TLDR
- A significant drop of almost 30% in Bakkt's stock value occurred after it lost both Bank of America and Webull as key clients.
- Bank of America was a major contributor, generating 17% of the revenue from Bakkt's loyalty services.
- Webull played an even larger role, providing about 74% of the revenue for Bakkt's cryptocurrency services.
- The company decided to delay their earnings announcement until March 19.
- Since its peak in October 2021, Bakkt's stock has drastically decreased by over 96%, from $1,063.

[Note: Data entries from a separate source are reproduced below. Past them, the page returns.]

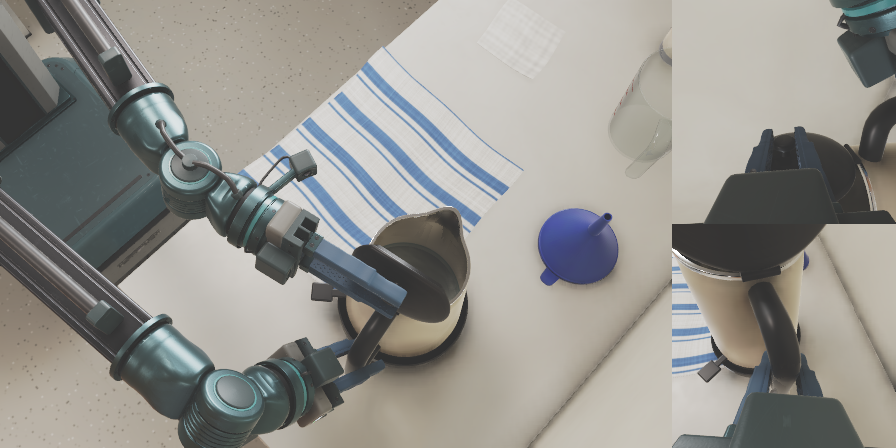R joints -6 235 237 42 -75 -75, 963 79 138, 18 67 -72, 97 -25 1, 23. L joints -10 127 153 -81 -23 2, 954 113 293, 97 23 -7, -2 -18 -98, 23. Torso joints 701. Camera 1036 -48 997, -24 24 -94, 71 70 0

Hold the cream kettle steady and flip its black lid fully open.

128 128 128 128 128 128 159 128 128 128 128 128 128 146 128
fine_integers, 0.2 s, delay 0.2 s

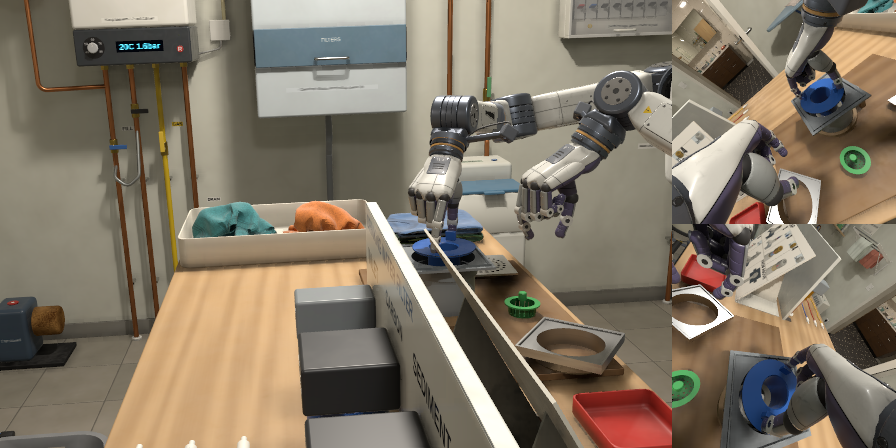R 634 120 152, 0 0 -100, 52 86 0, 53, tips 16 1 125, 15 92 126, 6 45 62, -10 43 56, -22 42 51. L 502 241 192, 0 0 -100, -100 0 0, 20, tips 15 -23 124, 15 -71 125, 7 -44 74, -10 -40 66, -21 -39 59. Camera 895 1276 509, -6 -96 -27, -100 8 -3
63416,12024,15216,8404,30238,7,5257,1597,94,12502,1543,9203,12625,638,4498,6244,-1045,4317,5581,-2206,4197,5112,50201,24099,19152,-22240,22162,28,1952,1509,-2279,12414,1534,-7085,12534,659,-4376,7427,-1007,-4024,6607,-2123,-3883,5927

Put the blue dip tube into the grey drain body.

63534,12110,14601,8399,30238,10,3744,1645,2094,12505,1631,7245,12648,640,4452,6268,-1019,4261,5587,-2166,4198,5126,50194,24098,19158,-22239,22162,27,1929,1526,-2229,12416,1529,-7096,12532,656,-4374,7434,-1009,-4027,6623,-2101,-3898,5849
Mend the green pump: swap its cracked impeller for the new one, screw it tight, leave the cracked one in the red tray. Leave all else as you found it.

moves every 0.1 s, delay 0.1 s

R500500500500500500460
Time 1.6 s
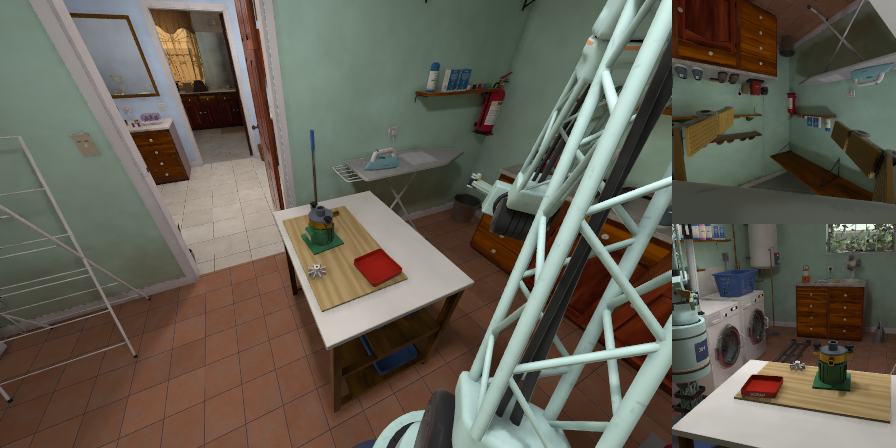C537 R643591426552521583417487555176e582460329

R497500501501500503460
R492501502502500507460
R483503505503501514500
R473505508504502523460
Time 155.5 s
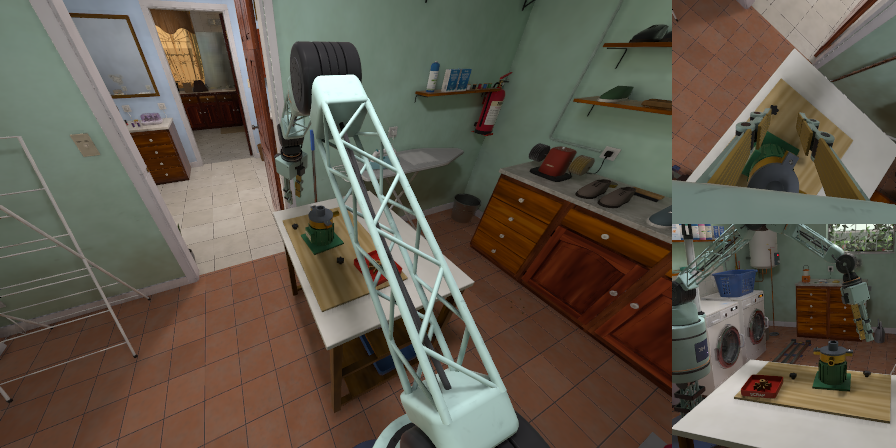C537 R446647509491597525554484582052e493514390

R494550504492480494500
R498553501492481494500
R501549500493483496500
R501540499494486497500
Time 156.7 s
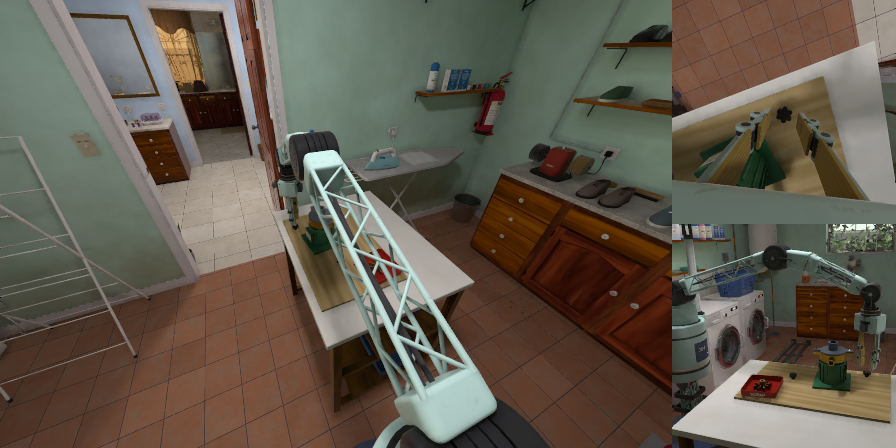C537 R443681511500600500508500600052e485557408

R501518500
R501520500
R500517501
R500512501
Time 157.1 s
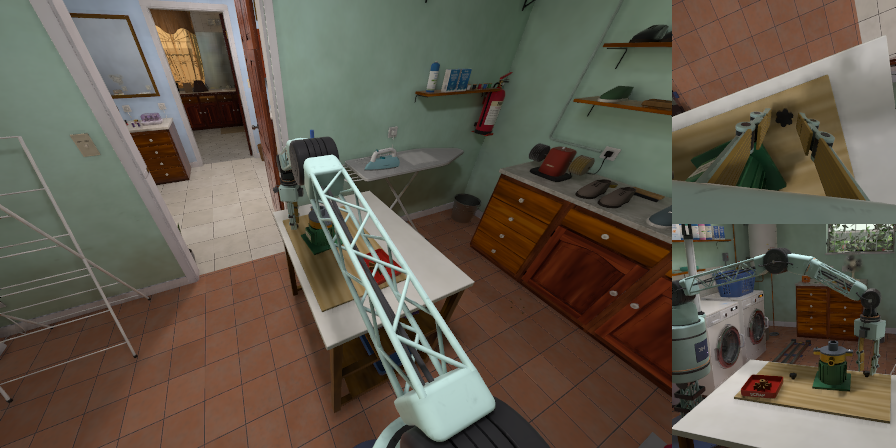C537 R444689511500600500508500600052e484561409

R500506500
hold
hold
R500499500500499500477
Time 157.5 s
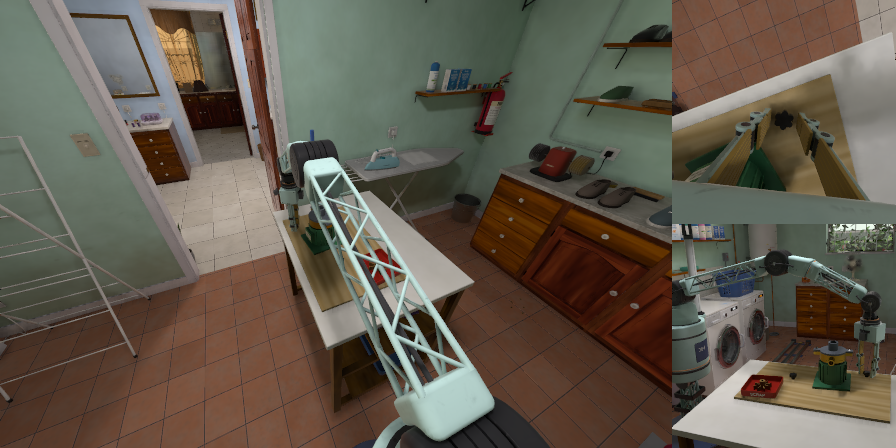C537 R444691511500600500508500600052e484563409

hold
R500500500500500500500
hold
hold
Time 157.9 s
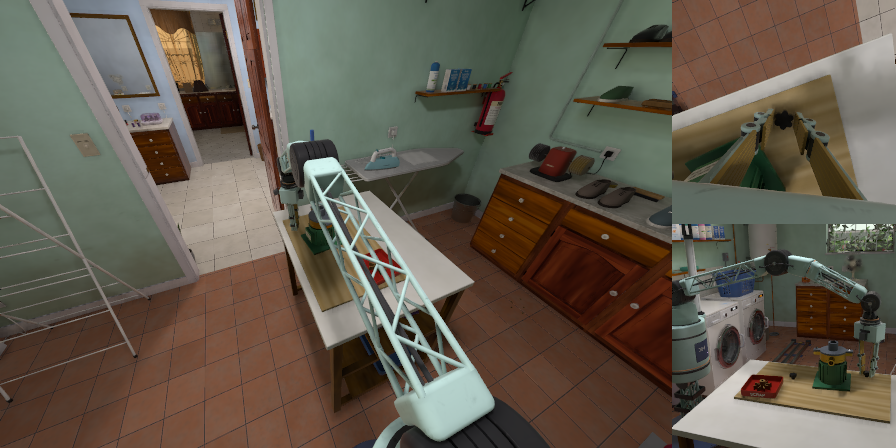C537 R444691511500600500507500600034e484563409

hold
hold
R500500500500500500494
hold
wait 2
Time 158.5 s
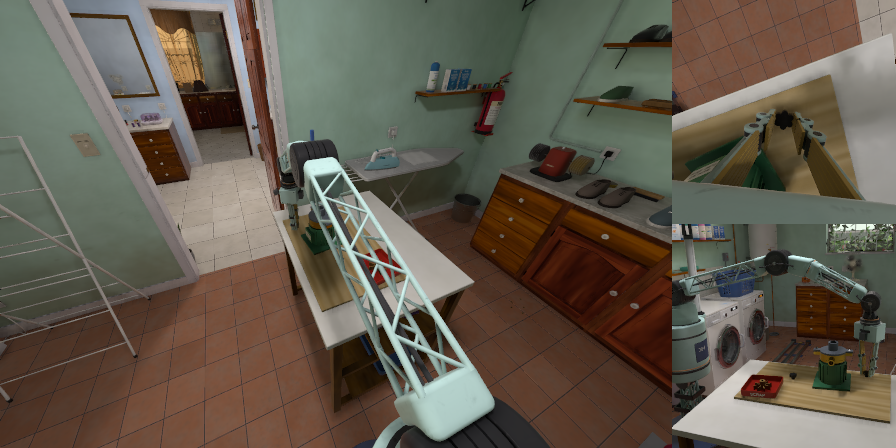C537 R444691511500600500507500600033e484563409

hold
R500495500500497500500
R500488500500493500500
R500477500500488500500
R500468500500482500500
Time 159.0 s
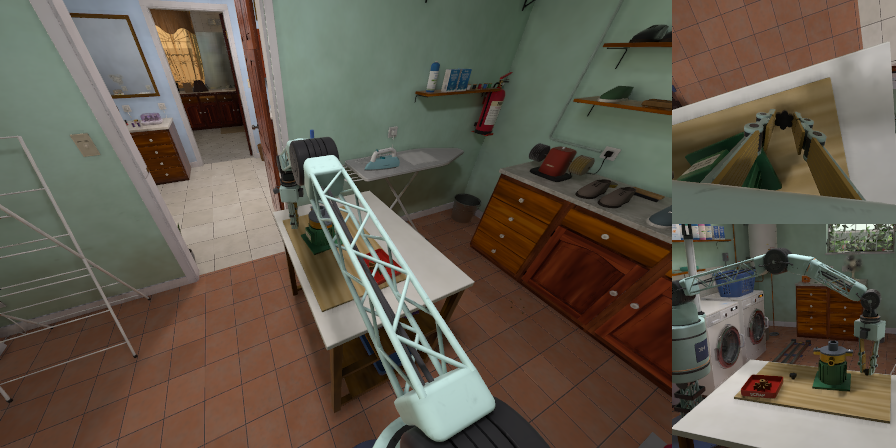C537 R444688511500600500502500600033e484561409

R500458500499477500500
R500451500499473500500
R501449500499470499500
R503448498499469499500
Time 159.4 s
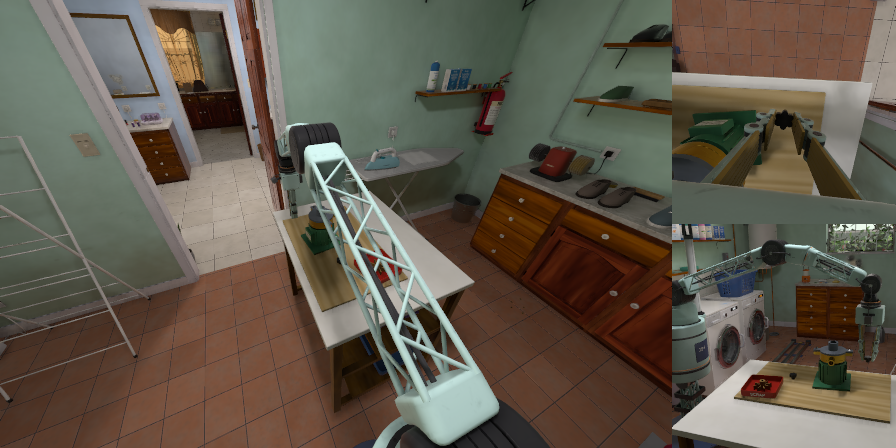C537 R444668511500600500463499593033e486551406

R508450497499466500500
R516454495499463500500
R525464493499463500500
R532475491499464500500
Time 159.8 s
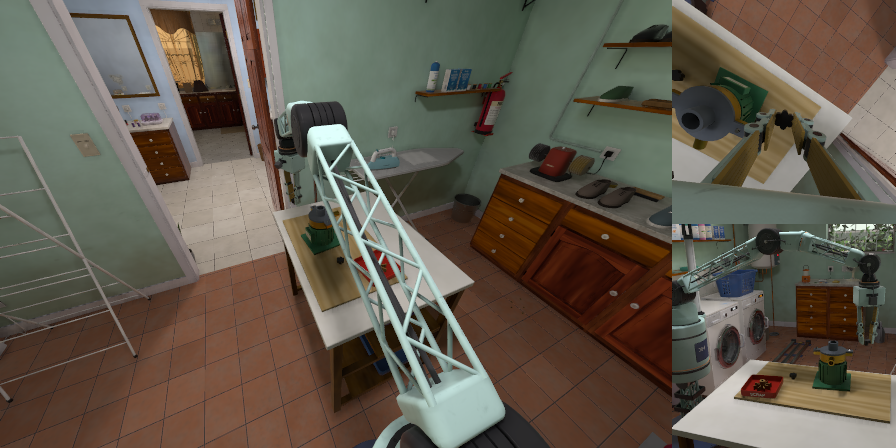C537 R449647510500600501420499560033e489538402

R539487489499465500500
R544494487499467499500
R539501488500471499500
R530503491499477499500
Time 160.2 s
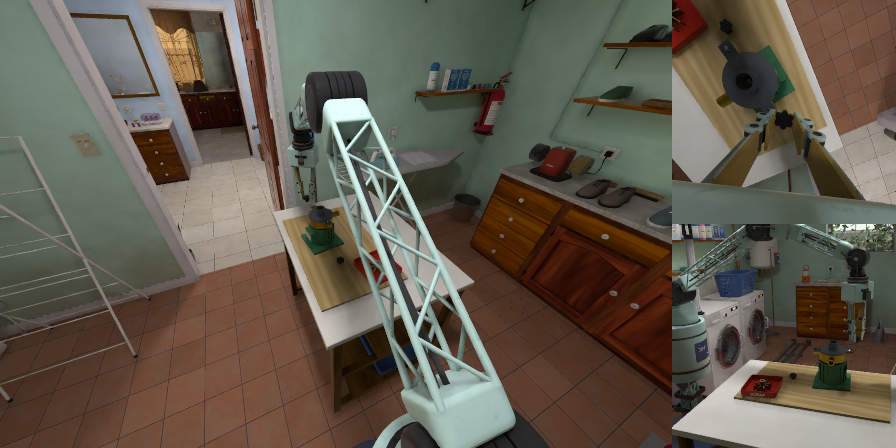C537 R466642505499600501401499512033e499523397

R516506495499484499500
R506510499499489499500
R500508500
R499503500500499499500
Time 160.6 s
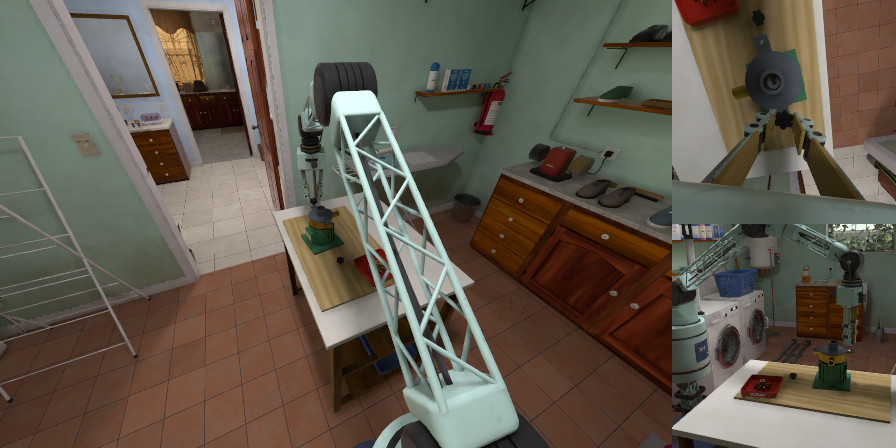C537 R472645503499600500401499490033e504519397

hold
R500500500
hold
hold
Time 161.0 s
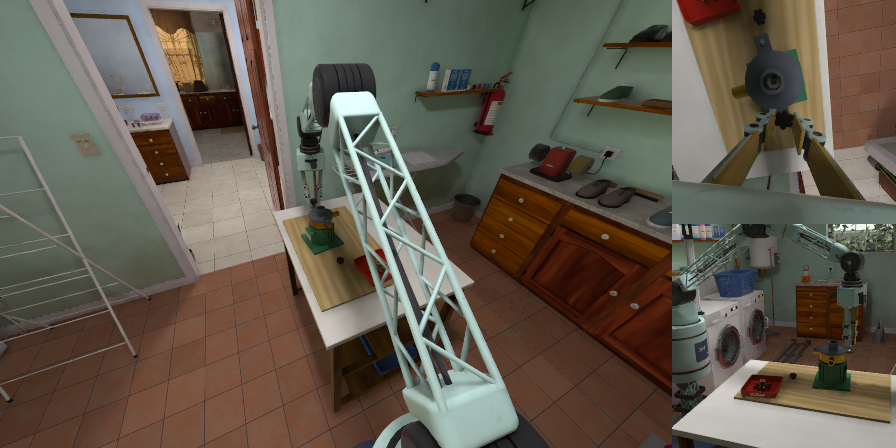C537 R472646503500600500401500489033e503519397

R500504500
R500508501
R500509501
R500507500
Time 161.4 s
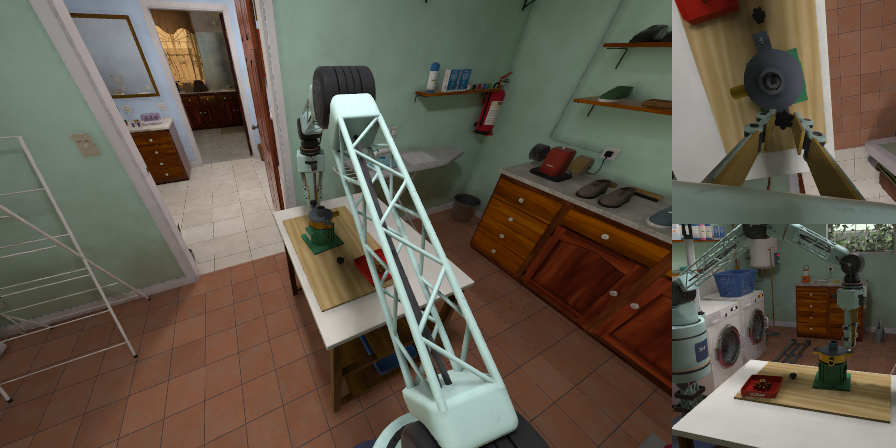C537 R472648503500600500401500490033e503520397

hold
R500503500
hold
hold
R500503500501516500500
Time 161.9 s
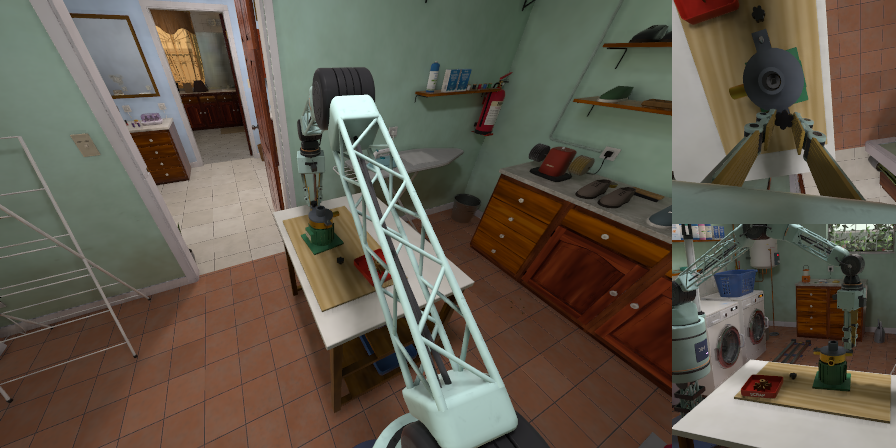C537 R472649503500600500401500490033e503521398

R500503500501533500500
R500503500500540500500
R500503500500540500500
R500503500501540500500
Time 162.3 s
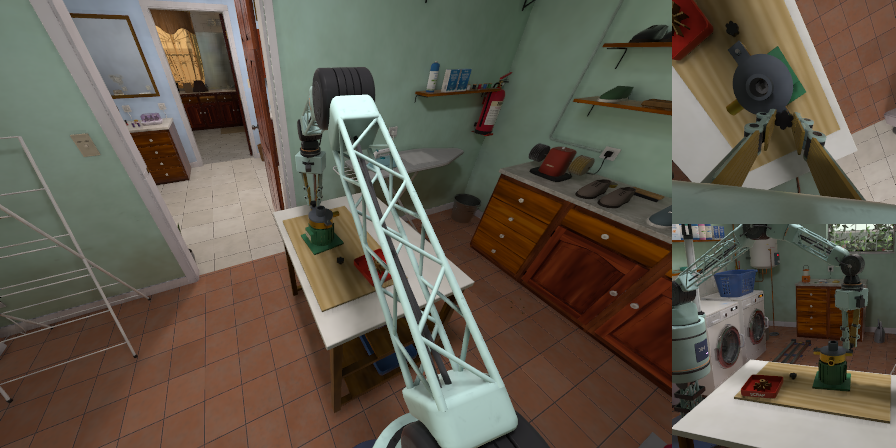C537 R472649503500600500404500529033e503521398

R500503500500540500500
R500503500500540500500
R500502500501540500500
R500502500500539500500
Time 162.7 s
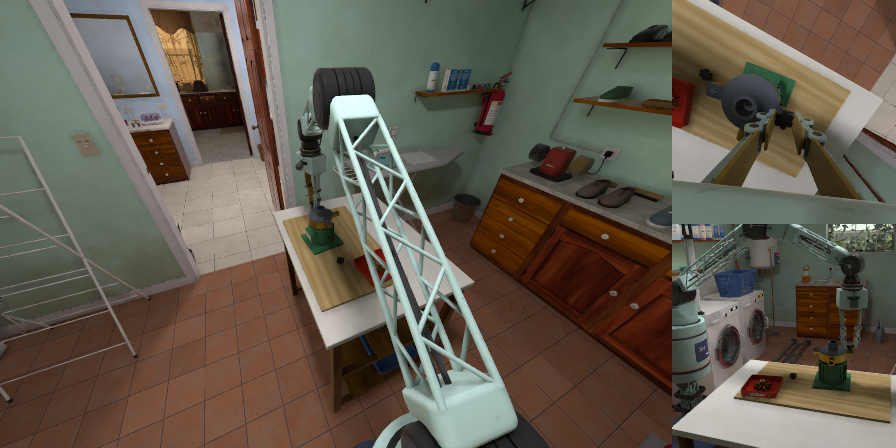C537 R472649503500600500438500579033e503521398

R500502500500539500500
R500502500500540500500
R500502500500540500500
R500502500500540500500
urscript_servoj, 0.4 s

Bakkt Holdings, a firm known for its cryptocurrency custody services, saw its stock drop by more than 27% on March 18, following the announcement that it was losing significant clients, Bank of America and Webull. The shares closed at $9.33 amidst the news that these clients would not renew their agreements.
In a regulatory filing on March 17, Bakkt disclosed that Bank of America informed them that their partnership would conclude on April 22. Additionally, Webull also decided to end their partnership upon the contract's expiration on June 14.
The departure of these clients is a severe setback for Bakkt's revenue. Bank of America contributed about 17% to the revenue from loyalty services over a period ending September 30, 2024.
Webull's exit is a more critical loss, as it represented approximately 74% of Bakkt's crypto services revenue during the same timeframe.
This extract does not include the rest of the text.